Chef of the Week: Jim Fisher of Exeter Cookery School

How long have you worked at Exeter Cookery School and what’s your role?
We launched Exeter Cookery School in July 2016. I am the Head Chef/Tutor and co-director with my wife, Lucy, who runs the back of house and administration.

What were you doing before that?
We owned and ran a very successful cookery school in the Dordogne, South West France, for many years before upping sticks to move back to our spiritual home to do it all over again in Exeter.

Where did your passion for cooking come from and where did you learn your skills?
My first cooking memories come from ‘helping’ my mum in the kitchen from the age of three. Nose-high to the kitchen worktop, we would make biscuits, pies, cakes and, my favourite to this day, syrup sponge pudding and custard. I’m mostly self-taught, but honed those skills working with Rick Stein, Alastair Little and Tony Tobin.

What do you enjoy most about being a chef?
Putting a smile on diners’ faces. As a cookery school tutor I get a tremendous satisfaction from seeing the realisation dawn on the faces of our students as they pull a completed dish from the oven or cut into that perfectly cooked meat or fish and begin to realise that they made that.
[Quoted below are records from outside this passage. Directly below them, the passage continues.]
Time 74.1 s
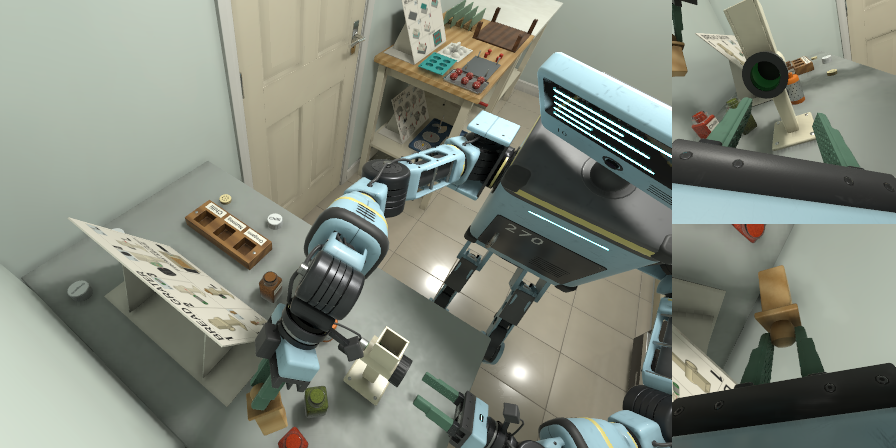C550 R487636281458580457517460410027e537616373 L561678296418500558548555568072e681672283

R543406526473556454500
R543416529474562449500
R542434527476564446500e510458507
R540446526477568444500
Name three ingredients you couldn’t cook without
Butter. Salt. Double cream.

Which piece of kitchen equipment couldn’t you live without?
My I.O. Shen 9-inch chef’s knife – it’s so versatile and keeps a great edge. It’s also got our logo “tattooed” on the blade. It’s so cool.

What food trends are you spotting at the moment?
I think we’ll see pickling and smoking become more popular. The use of real butter in place of those nasty butter-like spreads. Also, sourdough and bread making in general as people look for a return to real, healthy bread. We use five ingredients on our bread courses – a packet of sliced white supermarket bread can contain around 20 extra and unnecessary additives and chemicals.

What do you think is a common mistake that lets chefs down?
Incorrect seasoning. It’s our job as chefs to use every means at our disposal to bring out and enhance the flavour of our dishes and that includes the use of salt. Unfortunately, some chefs are bowing to misguided advice on salt use and even not seasoning their food at all.

What is your favourite time of year for food, and why? 
Spring, because this exciting season heralds the arrival of wild garlic and asparagus.

Which of your dishes are you most proud of?
Pan-fried fillet of sea bass with buttered spinach, chargrilled fennel and ratte potatoes with a Pernod butter sauce. Many years ago it won me the £5,000 first prize in a cooking competition judged by Rick Stein and it’s one of the dishes I teach our students to cook on our fish filleting and cookery course.

How do you come up with new dishes?
When I’m on my bike slogging up one of the steep hills where we live I distract myself by thinking up new dishes and flavour combinations. Before I know it, I’m at the top.

Who was your greatest influence? 
Apart from my mum, it has to be Rick Stein – from watching his TV programmes in the 90s, through meeting him on Masterchef, to briefly working with him at his restaurant and cookery school. His passion for all food and the pleasure he gets from cooking for others is totally inspiring and energising.

Tell us three chefs you admire
Rick Stein, Michael Wignall and Hervé This – he’s a French food scientist, not a chef, with a real passion for cooking. I’ve learnt so much about the science and chemistry of cooking from reading his books.

What is your favourite cookbook?
The Dairy Book of Home Cookery. Just about every home cook I’ve met, including some chefs, have a copy on their bookshelves. Mine’s a 1971 edition – it’s tatty, the cover has scorch marks on it, and some of the pages are permanently stuck together with cake mix or some such, but it’s my go-to bible for basic recipes.

Who do you think are the chefs to watch over the next few months?
Michael Wignall – having left Gidleigh Park, where he won two Michelin stars as head chef, I’m really keen to see what he does next. When I find out I’ll be one of the first to book a table.

What’s been your favourite new restaurant opening of the last year?
Sadly, we haven’t been to any new restaurant openings last year, but we are really looking forward to the launch of Mitch Tonks’ new Rockfish restaurant, which is due to open across from Exeter Cookery School on Piazza Terracina later this year. It will be the latest in a long line of exciting developments to Exeter Quayside.